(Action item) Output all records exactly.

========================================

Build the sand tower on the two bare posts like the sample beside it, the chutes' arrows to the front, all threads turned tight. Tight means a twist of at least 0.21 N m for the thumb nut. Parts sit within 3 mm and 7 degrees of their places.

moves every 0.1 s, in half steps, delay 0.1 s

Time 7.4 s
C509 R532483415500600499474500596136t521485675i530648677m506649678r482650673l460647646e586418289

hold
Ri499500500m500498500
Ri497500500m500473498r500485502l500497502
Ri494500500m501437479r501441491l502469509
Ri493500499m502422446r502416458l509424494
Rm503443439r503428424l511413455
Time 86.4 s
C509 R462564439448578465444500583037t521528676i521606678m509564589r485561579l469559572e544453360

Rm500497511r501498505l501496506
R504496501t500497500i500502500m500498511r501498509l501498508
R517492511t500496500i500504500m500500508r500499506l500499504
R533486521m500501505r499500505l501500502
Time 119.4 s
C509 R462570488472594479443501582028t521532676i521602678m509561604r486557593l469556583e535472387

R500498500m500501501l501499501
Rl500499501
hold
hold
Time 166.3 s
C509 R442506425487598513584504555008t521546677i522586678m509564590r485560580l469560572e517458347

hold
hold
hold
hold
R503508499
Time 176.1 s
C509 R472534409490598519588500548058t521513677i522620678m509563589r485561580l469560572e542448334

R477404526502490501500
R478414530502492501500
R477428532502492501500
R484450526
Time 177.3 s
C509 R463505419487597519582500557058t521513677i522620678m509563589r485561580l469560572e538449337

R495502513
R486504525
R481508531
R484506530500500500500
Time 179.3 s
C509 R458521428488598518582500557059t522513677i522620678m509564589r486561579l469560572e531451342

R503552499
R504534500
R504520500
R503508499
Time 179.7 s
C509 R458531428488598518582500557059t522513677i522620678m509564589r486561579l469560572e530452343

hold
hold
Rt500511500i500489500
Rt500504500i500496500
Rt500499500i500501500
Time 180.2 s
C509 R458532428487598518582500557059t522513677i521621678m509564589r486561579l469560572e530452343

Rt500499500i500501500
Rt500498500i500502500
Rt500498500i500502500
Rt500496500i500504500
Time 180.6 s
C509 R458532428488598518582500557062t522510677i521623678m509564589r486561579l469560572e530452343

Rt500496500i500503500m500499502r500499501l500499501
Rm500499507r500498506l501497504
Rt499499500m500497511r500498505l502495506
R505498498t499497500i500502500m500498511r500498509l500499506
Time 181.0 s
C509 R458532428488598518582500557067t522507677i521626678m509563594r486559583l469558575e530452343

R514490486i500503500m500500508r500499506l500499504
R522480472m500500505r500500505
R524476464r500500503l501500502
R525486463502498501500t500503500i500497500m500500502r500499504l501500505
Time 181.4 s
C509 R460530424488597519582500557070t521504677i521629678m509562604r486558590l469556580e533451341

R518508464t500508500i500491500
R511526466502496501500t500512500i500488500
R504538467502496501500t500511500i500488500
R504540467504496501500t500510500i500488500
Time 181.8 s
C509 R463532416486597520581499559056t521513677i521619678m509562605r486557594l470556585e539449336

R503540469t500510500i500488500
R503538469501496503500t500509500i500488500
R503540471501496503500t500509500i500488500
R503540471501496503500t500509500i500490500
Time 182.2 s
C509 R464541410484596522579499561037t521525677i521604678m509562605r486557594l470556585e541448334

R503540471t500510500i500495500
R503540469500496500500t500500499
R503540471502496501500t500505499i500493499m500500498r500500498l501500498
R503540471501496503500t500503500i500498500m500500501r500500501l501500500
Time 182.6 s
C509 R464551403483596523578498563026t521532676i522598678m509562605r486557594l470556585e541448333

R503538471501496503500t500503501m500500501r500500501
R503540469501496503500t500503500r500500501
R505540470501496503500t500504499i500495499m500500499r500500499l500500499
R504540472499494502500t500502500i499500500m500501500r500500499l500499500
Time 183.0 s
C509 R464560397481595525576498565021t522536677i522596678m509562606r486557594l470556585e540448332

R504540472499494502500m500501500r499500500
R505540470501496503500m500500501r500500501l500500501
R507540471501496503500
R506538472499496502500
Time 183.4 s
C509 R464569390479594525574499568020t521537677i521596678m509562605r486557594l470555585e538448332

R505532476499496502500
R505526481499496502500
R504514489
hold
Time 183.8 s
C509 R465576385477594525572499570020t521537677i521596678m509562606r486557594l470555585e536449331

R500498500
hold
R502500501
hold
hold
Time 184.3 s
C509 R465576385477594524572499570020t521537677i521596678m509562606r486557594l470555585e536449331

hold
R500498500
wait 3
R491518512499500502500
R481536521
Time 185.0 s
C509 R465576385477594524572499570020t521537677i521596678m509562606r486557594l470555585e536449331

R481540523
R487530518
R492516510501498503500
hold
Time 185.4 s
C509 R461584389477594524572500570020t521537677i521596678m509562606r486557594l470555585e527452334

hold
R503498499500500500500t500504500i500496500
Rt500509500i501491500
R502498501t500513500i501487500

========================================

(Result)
Build the sand tower on the two bare posts like the sample beside it, the chutes' arrows to the front, all threads turned tight. Tight means a twist of at least 0.21 N m for the thumb nut. Parts sit within 3 mm and 7 degrees of their places.

moves every 0.1 s, in half steps, delay 0.1 s

Time 7.4 s
C509 R532483415500600499474500596136t521485675i530648677m506649678r482650673l460647646e586418289

hold
Ri499500500m500498500
Ri497500500m500473498r500485502l500497502
Ri494500500m501437479r501441491l502469509
Ri493500499m502422446r502416458l509424494
Rm503443439r503428424l511413455
Time 86.4 s
C509 R462564439448578465444500583037t521528676i521606678m509564589r485561579l469559572e544453360

Rm500497511r501498505l501496506
R504496501t500497500i500502500m500498511r501498509l501498508
R517492511t500496500i500504500m500500508r500499506l500499504
R533486521m500501505r499500505l501500502
Time 119.4 s
C509 R462570488472594479443501582028t521532676i521602678m509561604r486557593l469556583e535472387

R500498500m500501501l501499501
Rl500499501
hold
hold
Time 166.3 s
C509 R442506425487598513584504555008t521546677i522586678m509564590r485560580l469560572e517458347

hold
hold
hold
hold
R503508499
Time 176.1 s
C509 R472534409490598519588500548058t521513677i522620678m509563589r485561580l469560572e542448334

R477404526502490501500
R478414530502492501500
R477428532502492501500
R484450526
Time 177.3 s
C509 R463505419487597519582500557058t521513677i522620678m509563589r485561580l469560572e538449337

R495502513
R486504525
R481508531
R484506530500500500500
Time 179.3 s
C509 R458521428488598518582500557059t522513677i522620678m509564589r486561579l469560572e531451342

R503552499
R504534500
R504520500
R503508499
Time 179.7 s
C509 R458531428488598518582500557059t522513677i522620678m509564589r486561579l469560572e530452343

hold
hold
Rt500511500i500489500
Rt500504500i500496500
Rt500499500i500501500
Time 180.2 s
C509 R458532428487598518582500557059t522513677i521621678m509564589r486561579l469560572e530452343

Rt500499500i500501500
Rt500498500i500502500
Rt500498500i500502500
Rt500496500i500504500
Time 180.6 s
C509 R458532428488598518582500557062t522510677i521623678m509564589r486561579l469560572e530452343

Rt500496500i500503500m500499502r500499501l500499501
Rm500499507r500498506l501497504
Rt499499500m500497511r500498505l502495506
R505498498t499497500i500502500m500498511r500498509l500499506
Time 181.0 s
C509 R458532428488598518582500557067t522507677i521626678m509563594r486559583l469558575e530452343

R514490486i500503500m500500508r500499506l500499504
R522480472m500500505r500500505
R524476464r500500503l501500502
R525486463502498501500t500503500i500497500m500500502r500499504l501500505
Time 181.4 s
C509 R460530424488597519582500557070t521504677i521629678m509562604r486558590l469556580e533451341

R518508464t500508500i500491500
R511526466502496501500t500512500i500488500
R504538467502496501500t500511500i500488500
R504540467504496501500t500510500i500488500
Time 181.8 s
C509 R463532416486597520581499559056t521513677i521619678m509562605r486557594l470556585e539449336

R503540469t500510500i500488500
R503538469501496503500t500509500i500488500
R503540471501496503500t500509500i500488500
R503540471501496503500t500509500i500490500
Time 182.2 s
C509 R464541410484596522579499561037t521525677i521604678m509562605r486557594l470556585e541448334

R503540471t500510500i500495500
R503540469500496500500t500500499
R503540471502496501500t500505499i500493499m500500498r500500498l501500498
R503540471501496503500t500503500i500498500m500500501r500500501l501500500
Time 182.6 s
C509 R464551403483596523578498563026t521532676i522598678m509562605r486557594l470556585e541448333

R503538471501496503500t500503501m500500501r500500501
R503540469501496503500t500503500r500500501
R505540470501496503500t500504499i500495499m500500499r500500499l500500499
R504540472499494502500t500502500i499500500m500501500r500500499l500499500
Time 183.0 s
C509 R464560397481595525576498565021t522536677i522596678m509562606r486557594l470556585e540448332

R504540472499494502500m500501500r499500500
R505540470501496503500m500500501r500500501l500500501
R507540471501496503500
R506538472499496502500
Time 183.4 s
C509 R464569390479594525574499568020t521537677i521596678m509562605r486557594l470555585e538448332

R505532476499496502500
R505526481499496502500
R504514489
hold
Time 183.8 s
C509 R465576385477594525572499570020t521537677i521596678m509562606r486557594l470555585e536449331

R500498500
hold
R502500501
hold
hold
Time 184.3 s
C509 R465576385477594524572499570020t521537677i521596678m509562606r486557594l470555585e536449331

hold
R500498500
wait 3
R491518512499500502500
R481536521
Time 185.0 s
C509 R465576385477594524572499570020t521537677i521596678m509562606r486557594l470555585e536449331

R481540523
R487530518
R492516510501498503500
hold
Time 185.4 s
C509 R461584389477594524572500570020t521537677i521596678m509562606r486557594l470555585e527452334

hold
R503498499500500500500t500504500i500496500
Rt500509500i501491500
R502498501t500513500i501487500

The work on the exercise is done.